QUALITATIVE AND QUANTITATIVE COMPOSITION
PHOSPHATE SANDOZ Effervescent Tablets containing 1.936g of sodium
acid phosphate anhydrous.
3.
PHARMACEUTICAL FORM
Effervescent Tablets
4.
CLINICAL PARTICULARS
4.1.
Therapeutic Indications
Hypercalcaemia associated with such conditions as hyperparathyroidism,
multiple myelomatosis and malignancy.
Hypophosphataemia associated with vitamin D resistant rickets and vitamin D
resistant hypophosphataemic osteomalacia.
4.2.
Posology and Method of Administration
PHOSPHATE SANDOZ Effervescent should be dissolved in 1/3 to 1/2 a
tumblerful of water and taken orally.
Dosage should be adjusted to suit the requirements of individual patients.
Excessive dosage has been reported to produce hypocalcaemia in isolated
cases.
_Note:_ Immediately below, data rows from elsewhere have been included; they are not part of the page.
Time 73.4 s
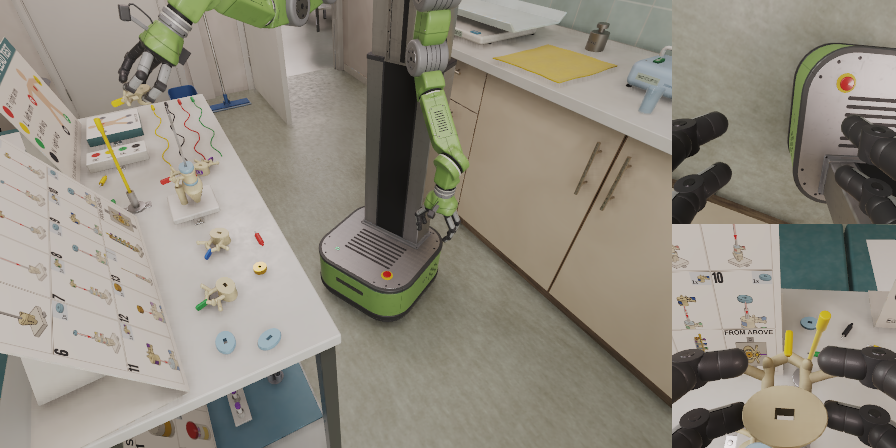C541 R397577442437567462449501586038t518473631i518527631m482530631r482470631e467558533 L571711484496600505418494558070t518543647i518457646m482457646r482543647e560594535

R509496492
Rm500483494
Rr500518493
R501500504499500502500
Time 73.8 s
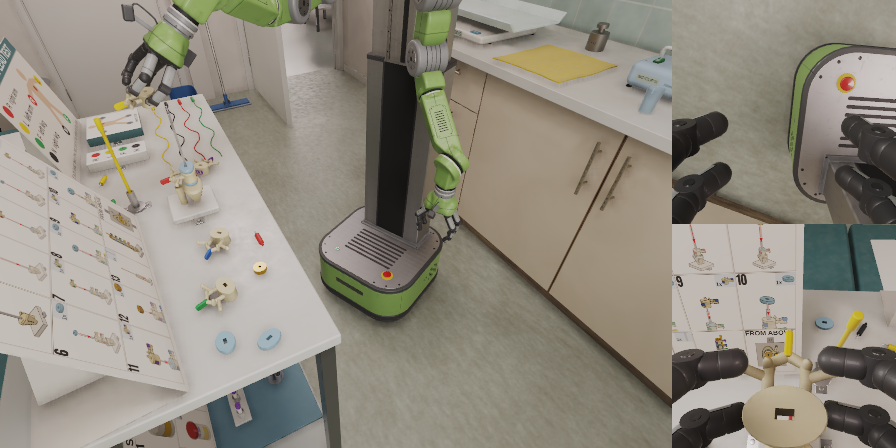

Particular care should therefore be taken to ensure appropriate dosage
in the elderly.
Adults
Hypercalcaemia: up to 6 tablets daily (adjustment being made according to
requirements).
Vitamin D resistant hypophosphateaemic osteomalacia: 4-6 tablets daily.
Children under 5 years
Hypercalcaemia: up to 3 tablets daily (adjustment being made according to
requirements).
Vitamin D resistant rickets: 2-3 tablets daily.
4.3.
Contra-Indications
None.
4.4.
Special Warnings and Special Precautions for Use
In cases of impaired renal function associated with hypercalcaemia and in
cases where restricted sodium intake is required, eg. congestive cardiac failure,
hypertension or pre-eclamptic toxaemia, the sodium (20.4mmol per tablet) and
potassium (3.1mmol per tablet) content of PHOSPHATE SANDOZ should be
taken into consideration. In cases of hypercalcaemia associated with impaired
renal function and hyperphosphataemia, the main effect of oral phosphate is to
bind calcium in the gut and thus reduce calcium absorption.
The effect of oral phosphate on serum phosphate is likely to be minimal, but
close monitoring of serum levels is recommended.
Soft tissue calcification and nephrocalcinosis have been reported in isolated
cases following intravenous therapy with phosphate.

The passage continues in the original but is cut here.